A full postmortem would have been unlikely to have revealed another significant cause for diffuse alveolar damage. Importantly, if the patient had developed acute left ventricular failure, for example from ischaemic heart disease and/or myocardial infarction or myocarditis, the lungs would have shown pulmonary oedema and vascular congestion, not diffuse alveolar damage.

Discussion

This case of an out-of-hospital cardiorespiratory arrest with high suspicion of COVID-19 highlights two important points.

First, it questions the validity and reliability of an initial negative nasopharyngeal swab in the diagnostic algorithm. The nose and throat swab may not in fact be a false negative result but, instead, it could be a ‘true negative’ result. This would imply that the virus has moved away from the upper respiratory tract mucosal surface and has gained access to lung parenchymal tissue where it is able to cause serious life-threatening damage. In turn, this brings into question the robustness underlying the COVID-19 testing strategy and the possible unfounded reassurance that will accompany a negative test result and the need for lower respiratory tract samples in cases of pneumonia. It also highlights the need for patients with ‘typical’ COVID-19 symptoms to seek assistance earlier in the course of their disease for closer medical surveillance and establishing a diagnosis.

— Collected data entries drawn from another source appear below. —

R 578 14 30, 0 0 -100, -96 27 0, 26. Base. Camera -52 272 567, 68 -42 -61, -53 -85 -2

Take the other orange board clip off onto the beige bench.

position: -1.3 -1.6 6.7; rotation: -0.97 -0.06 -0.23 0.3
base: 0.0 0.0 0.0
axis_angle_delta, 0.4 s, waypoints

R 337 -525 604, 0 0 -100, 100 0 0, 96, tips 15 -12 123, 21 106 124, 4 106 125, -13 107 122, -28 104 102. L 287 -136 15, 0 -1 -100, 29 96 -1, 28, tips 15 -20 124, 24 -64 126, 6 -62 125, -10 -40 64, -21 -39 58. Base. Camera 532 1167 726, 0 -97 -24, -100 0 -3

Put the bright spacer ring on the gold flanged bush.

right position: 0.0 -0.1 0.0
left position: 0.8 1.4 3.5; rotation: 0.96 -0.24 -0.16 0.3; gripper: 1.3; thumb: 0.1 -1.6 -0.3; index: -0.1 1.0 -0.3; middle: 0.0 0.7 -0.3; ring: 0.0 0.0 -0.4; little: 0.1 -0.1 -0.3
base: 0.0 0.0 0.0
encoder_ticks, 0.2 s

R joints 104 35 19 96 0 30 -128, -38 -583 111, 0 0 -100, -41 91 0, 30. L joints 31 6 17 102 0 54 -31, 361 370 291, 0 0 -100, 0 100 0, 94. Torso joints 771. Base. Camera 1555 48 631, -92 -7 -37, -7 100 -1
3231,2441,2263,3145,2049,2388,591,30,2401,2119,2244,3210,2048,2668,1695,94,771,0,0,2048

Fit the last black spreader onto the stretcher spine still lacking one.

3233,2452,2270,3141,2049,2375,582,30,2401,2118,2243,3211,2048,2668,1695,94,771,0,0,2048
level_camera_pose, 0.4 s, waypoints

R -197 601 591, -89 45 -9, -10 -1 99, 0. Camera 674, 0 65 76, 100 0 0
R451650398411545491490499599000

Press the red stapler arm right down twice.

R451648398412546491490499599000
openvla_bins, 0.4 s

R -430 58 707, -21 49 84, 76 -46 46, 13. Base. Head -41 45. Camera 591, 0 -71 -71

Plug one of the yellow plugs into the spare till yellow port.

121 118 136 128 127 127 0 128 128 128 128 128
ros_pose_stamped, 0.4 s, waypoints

Second, this case demonstrates that SARS-CoV-2 RNA is still detectable in lung tissue at least 4 weeks (in this example, 27 days) after death due to the virus. Survival of the virus on environmental surfaces has been the subject of much debate and has been shown to be dependent on the surface type. An experimental study using a SARS-CoV-2 strain reported viability on plastic for up to 72 hours, for 48 hours on stainless steel and up to 8 hours on copper and the virus has also been shown to remain viable and infectious in aerosols for hours.11 It is also likely that the virus persists and remains viable in deceased bodies hence the need to wear appropriate personal protective equipment when handling bodies of deceased persons and during postmortem examinations. However, presence of viral RNA does not always equate to viral viability or infectivity which could only be determined by viral culture.

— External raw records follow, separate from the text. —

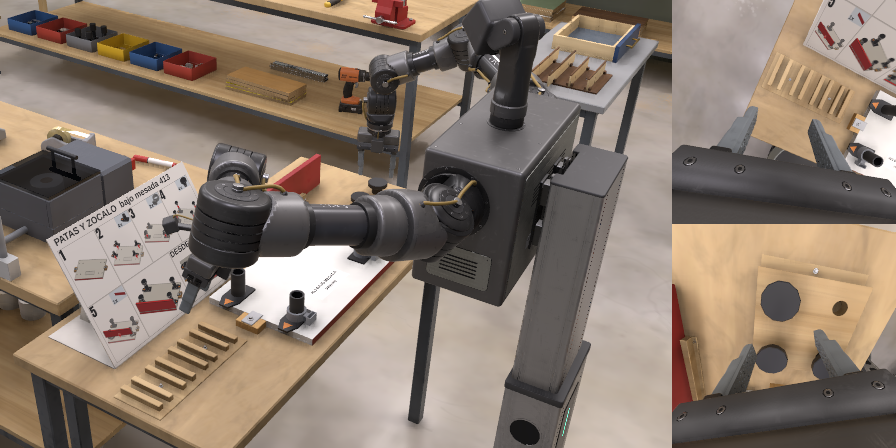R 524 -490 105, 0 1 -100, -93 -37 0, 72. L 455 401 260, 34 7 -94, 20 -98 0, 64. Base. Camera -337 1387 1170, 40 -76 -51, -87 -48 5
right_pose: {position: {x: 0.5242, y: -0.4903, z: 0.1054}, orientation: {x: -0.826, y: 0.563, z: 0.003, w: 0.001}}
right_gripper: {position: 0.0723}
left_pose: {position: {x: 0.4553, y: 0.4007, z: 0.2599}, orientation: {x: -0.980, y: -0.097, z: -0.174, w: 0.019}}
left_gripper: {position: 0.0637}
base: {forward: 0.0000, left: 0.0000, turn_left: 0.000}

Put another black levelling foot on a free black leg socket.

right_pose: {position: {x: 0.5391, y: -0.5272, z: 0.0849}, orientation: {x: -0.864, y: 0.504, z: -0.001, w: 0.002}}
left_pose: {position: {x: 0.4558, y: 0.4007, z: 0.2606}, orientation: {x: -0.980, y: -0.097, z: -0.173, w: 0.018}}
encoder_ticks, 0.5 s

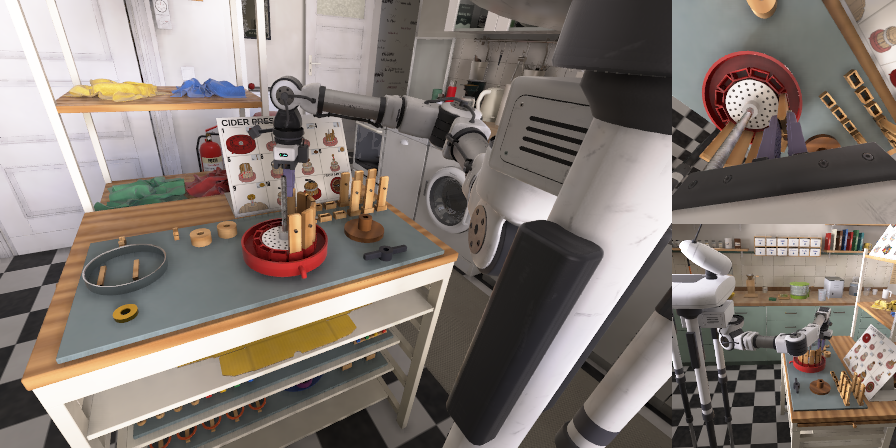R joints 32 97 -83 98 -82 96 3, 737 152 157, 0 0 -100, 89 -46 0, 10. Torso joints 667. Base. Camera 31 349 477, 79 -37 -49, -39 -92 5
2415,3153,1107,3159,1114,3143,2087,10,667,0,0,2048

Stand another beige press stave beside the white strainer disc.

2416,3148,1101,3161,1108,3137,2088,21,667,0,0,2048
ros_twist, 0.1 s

At the time of presentation of this patient, antibody test was not available. The value of the antibody test in a patient presenting on day 10 of illness is not well established. IgG and IgM antibodies directed against SARS-CoV-2 can take 3 days to 3 weeks to appear. Therefore, variable sensitivity and specificity is seen within the first 14 days of infection. Currently serological studies are used for diagnosis of prior infection. However, a positive serology test can support the diagnosis of COVID-19 in a patient with a high clinical suspicion but negative PCR tests.15

We believe that this is the first time that the virus has been shown to be detectable in lung tissue 27 days after death.

Learning points.

  • In patients with high pre-test probability, a negative test should ideally be followed with a repeat specimen obtained from the lower respiratory tract. Due to the potential risk of obtaining such a sample by invasive methods (eg, endotracheal aspirate, bronchoscopy), we need further studies to establish the sensitivity of using safe non-invasive self-guided methods of collection of lower respiratory tract specimens.

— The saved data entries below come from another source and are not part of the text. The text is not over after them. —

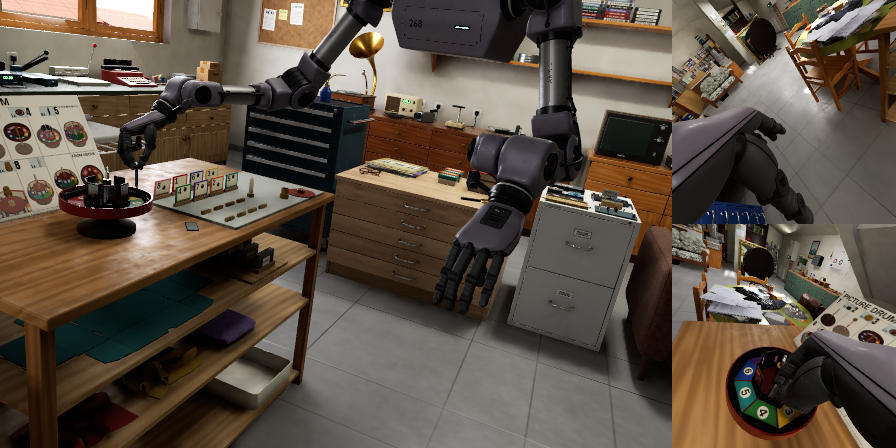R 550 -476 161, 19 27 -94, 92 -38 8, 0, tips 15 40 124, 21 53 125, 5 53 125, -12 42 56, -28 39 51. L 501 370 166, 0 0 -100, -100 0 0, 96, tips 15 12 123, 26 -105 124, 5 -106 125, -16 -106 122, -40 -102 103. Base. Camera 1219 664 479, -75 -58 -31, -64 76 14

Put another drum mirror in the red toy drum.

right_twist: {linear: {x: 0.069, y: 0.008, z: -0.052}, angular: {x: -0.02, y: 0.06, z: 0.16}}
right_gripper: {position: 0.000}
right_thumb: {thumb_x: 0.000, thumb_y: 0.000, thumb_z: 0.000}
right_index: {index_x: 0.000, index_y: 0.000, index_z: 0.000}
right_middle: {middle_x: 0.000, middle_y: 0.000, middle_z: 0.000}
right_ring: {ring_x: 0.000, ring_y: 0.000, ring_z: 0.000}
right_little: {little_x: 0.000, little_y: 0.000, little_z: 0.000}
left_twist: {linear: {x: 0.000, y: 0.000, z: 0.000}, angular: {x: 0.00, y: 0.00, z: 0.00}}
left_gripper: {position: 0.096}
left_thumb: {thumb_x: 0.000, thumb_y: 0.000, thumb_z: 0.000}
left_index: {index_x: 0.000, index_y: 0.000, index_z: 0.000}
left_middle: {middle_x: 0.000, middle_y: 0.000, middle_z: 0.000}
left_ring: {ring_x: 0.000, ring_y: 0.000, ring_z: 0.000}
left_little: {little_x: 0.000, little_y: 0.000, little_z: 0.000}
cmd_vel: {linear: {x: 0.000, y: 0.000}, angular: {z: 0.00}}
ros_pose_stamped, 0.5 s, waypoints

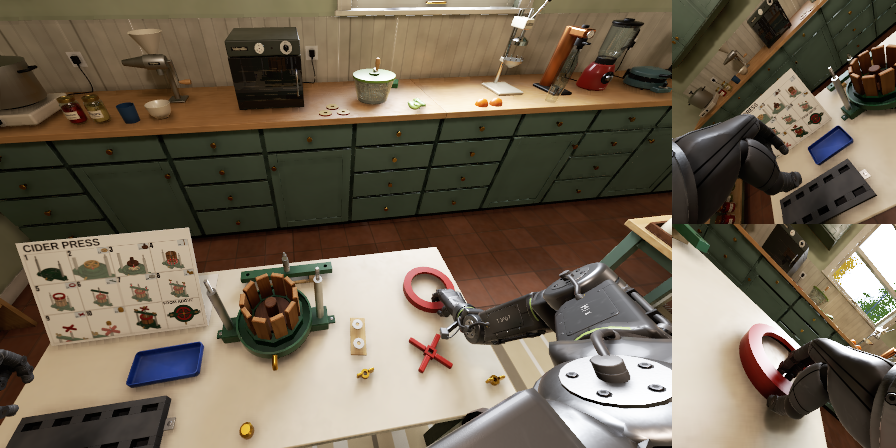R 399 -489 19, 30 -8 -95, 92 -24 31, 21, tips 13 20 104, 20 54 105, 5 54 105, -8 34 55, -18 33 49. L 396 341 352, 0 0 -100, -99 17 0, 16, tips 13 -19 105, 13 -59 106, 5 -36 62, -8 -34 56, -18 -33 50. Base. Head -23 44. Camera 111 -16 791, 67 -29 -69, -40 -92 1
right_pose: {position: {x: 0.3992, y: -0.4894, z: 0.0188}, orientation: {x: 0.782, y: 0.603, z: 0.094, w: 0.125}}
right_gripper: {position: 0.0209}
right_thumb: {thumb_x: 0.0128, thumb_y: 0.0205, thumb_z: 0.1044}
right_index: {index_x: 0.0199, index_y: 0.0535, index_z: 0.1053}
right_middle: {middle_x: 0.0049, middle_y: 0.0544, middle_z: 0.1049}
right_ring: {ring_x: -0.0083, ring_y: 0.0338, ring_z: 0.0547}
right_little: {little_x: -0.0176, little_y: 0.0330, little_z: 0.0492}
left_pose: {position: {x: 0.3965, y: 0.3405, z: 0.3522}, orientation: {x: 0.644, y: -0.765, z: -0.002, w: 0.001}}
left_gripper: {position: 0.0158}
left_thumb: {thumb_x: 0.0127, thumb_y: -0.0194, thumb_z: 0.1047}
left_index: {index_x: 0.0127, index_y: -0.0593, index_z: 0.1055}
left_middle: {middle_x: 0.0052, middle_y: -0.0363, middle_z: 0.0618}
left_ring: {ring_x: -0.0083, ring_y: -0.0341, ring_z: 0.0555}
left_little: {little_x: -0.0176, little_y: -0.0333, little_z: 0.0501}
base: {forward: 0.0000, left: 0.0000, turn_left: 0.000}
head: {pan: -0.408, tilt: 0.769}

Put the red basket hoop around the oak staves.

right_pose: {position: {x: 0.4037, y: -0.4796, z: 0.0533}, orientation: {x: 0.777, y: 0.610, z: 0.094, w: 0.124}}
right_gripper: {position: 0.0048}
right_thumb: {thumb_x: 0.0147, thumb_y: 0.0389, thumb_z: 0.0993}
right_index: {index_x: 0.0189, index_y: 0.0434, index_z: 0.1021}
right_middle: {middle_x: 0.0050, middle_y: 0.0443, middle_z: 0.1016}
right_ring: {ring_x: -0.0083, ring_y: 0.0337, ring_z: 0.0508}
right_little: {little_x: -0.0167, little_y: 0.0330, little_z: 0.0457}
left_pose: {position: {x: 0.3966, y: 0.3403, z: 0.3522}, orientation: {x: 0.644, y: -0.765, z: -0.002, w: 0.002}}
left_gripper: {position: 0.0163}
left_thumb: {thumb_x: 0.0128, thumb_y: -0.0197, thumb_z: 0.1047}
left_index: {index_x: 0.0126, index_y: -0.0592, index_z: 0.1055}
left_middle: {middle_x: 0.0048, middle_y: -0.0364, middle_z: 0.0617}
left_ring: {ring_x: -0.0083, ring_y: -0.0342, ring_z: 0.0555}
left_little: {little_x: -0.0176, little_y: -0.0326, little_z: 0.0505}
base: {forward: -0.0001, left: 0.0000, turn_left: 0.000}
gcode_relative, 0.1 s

  • The diagnostic protocol to be followed in an out-of-hospital patients who had cardiac arrest with suspected COVID-19 needs to include a limited autopsy with lung swabs to improve the diagnostic yield.

  • The confirmation of viral persistence of SARS-CoV-2 in human tissue for a prolonged period may have a significant effect on the handling of laboratory specimens as well as the disposal of the dead body and these protocols need to be reviewed to reflect this finding.

Acknowledgments

We thank Mr Lee Wood, coroner officer for the assistance provided. We thank the wife and the daughter of the patient for the cooperation at this difficult time.

Footnotes

Contributors: PS, CIK and PR equally contributed to the conception and design of the article; contributed to the design of the case report; contributed to the acquisition and analysis of the data; contributed to the interpretation of the data; and drafted the manuscript. All authors critically revised the manuscript, agree to be fully accountable for ensuring the integrity and accuracy of the work, and read and approved the final manuscript.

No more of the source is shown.